Severino Francisco
O excelente documentário Mito e música: a mensagem de Fernando Pessoa, codirigido por André Luiz Oliveira e Rama Oliveira, abre com uma sequência ficcional em que o poeta Fernando Pessoa erra entre os monumentos da Esplanada dos Ministérios, sob o fundo da cidade espacial. Aquela imagem me marcou porque, muito antes de ver o filme, tinha a impressão de que Pessoa se sentiria em casa na atmosfera metafísica da cidade.
Imagino que, se visitasse Brasília, talvez dissesse o mesmo que Clarice Lispector: reconheço esta cidade no fundo do meu sonho. A obra dele é muito vasta. Mas, ao ler certos poemas de Pessoa, parece-me que a inquietação existencial e o sentimento metafísico estão em sintonia com a solitude brasiliana.
Como percebe o leitor, estou devaneando com o objetivo de criar uma moldura para algo mais tangível. É que o professor de arquitetura da UnB, Frederico Holanda, me enviou um precioso presente: um poema de Alberto Caeiro, um dos heterônimos de Pessoa.
No texto, é possível estabelecer uma relação do poeta português com Brasília muito menos vaga e muito mais estreita. Indiretamente, o poema resvala em Brasília ao falar da relação do ato cotidiano de ver nas cidades.
O ponto de vista do poeta é o pico do monte em uma aldeia. Essa perspectiva descortina uma visão mais ampla e propõe uma outra relação com o nosso tamanho no mundo: “Da minha aldeia vejo quanto da terra se pode ver do Universo…/Por isso a minha aldeia é tão grande como outra terra qualquer,/Porque eu sou do tamanho do que vejo/E não do tamanho da minha altura…”
Embora prometam a riqueza de experiências, as cidades grandes empobrecem a visão com seu atulhamento desordenado, que cresce atabalhoadamente para todos os lados.“Nas cidades a vida é mais pequena/Que aqui na minha casa no cimo deste outeiro”.
Enquanto isso, nas cidades a visão é impedida pela ocupação do espaço, restringido o ato essencial de contemplar: “Na cidade as grandes casas fecham a vista à chave,/Escondem o horizonte, empurram o nosso olhar para longe de todo o céu,/Tornam-nos pequenos porque nos tiram o que os nossos olhos nos podem dar,/E tornam-nos pobres porque a nossa única riqueza é ver.”
O poema de Pessoa pode ser lido, indiretamente, como um elogio a Brasília. É uma capital com qualidades campestres. Moramos em um altiplano pertinho do céu. A contemplação da abóbada celeste é uma das riquezas da cidade. Ela é uma criação urbanística. Quem nos concedeu esse privilégio lírico e metafísico foi Lucio Costa.

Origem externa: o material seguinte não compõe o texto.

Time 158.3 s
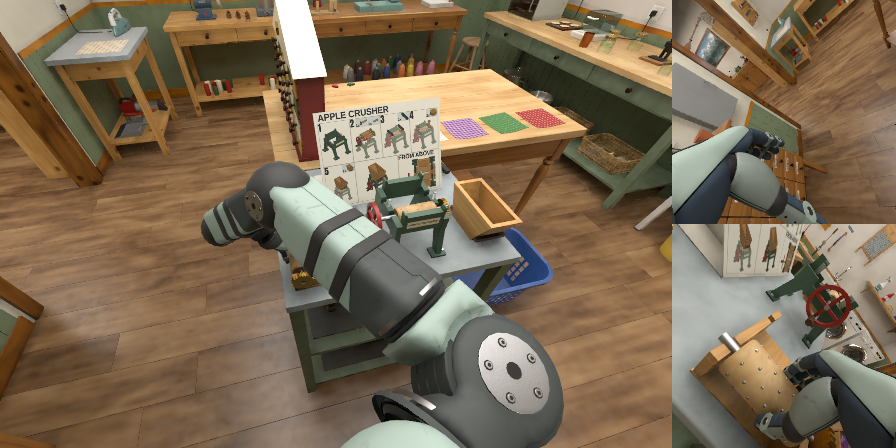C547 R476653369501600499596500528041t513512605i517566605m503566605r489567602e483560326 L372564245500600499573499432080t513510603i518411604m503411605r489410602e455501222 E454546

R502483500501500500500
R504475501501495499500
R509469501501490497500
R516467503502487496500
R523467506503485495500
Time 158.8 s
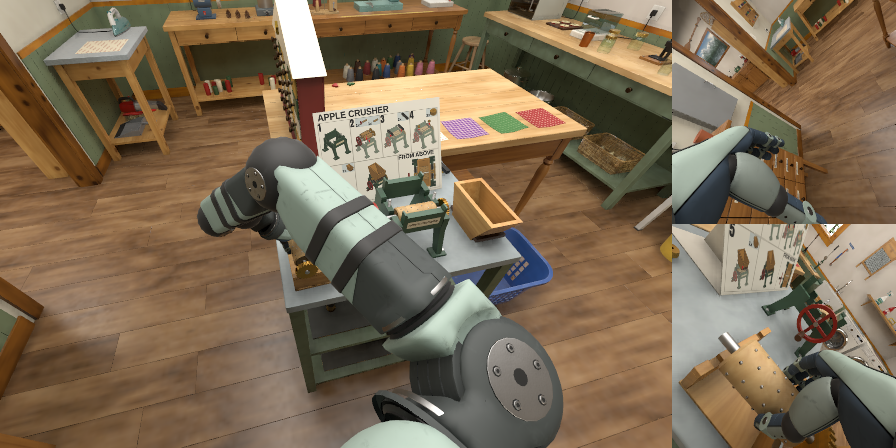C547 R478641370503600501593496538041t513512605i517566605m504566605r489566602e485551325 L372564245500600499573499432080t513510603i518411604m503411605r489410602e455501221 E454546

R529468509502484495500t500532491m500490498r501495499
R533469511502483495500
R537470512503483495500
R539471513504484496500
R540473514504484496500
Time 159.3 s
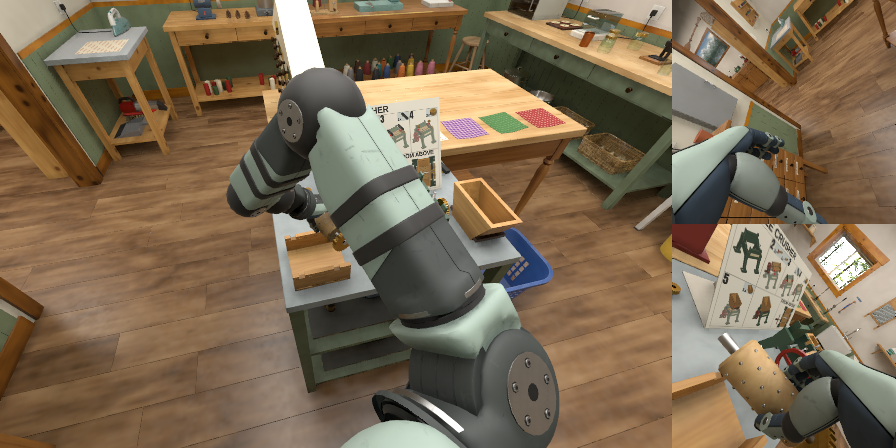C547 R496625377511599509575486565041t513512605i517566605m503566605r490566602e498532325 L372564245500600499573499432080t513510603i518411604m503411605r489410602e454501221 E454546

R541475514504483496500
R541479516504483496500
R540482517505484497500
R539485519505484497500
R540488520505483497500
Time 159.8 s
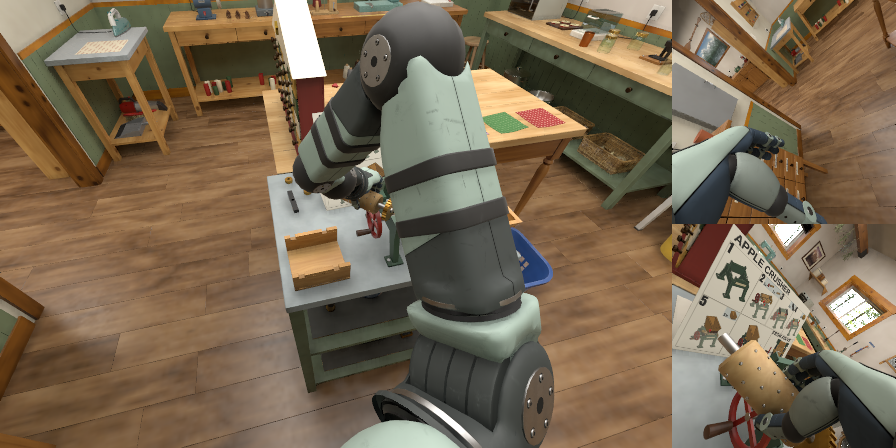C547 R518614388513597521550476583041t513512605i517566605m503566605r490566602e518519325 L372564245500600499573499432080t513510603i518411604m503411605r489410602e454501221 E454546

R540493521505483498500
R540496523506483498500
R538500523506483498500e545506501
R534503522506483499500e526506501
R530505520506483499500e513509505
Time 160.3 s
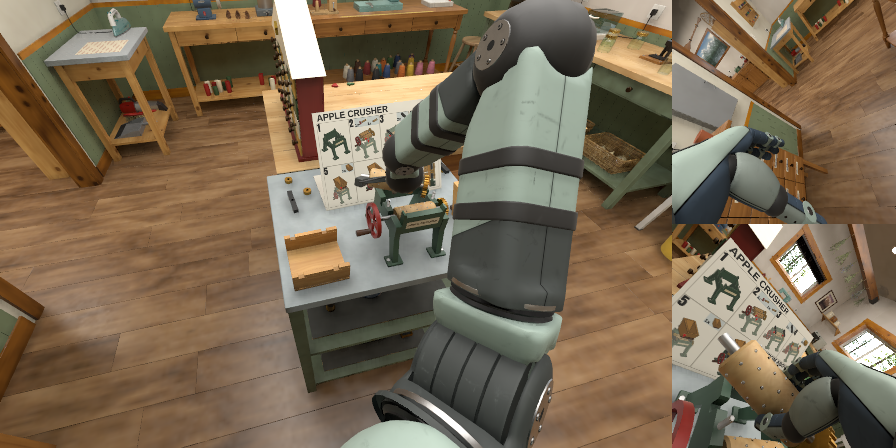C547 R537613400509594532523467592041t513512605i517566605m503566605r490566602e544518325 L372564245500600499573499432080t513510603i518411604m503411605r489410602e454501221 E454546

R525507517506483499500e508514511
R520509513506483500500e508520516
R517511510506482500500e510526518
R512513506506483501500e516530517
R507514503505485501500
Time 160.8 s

A escala bucólica não é um vazio a ser ocupado, açodadamente, por prédios. Há algum tempo dois arquitetos apresentaram a proposição de tombar o céu de Brasília. A proposta é poética, mas não é factível. Para preservar essa riqueza imaterial nós temos de ficar atentos, a todo tempo, à disputa do poder econômico em detrimento da preservação da qualidade de vida dos brasilienses, que coloca em risco um aspecto crucial do Plano Piloto.
É uma riqueza coletiva imaterial que deveria ser partilhada e reverenciada, democraticamente, por todos e não pode ser perdida. Não é preciso pagar para contemplar o céu de Brasília. Como disse Clarice Lispector, os arquitetos de Brasília fizeram prédios com espaço para nuvens.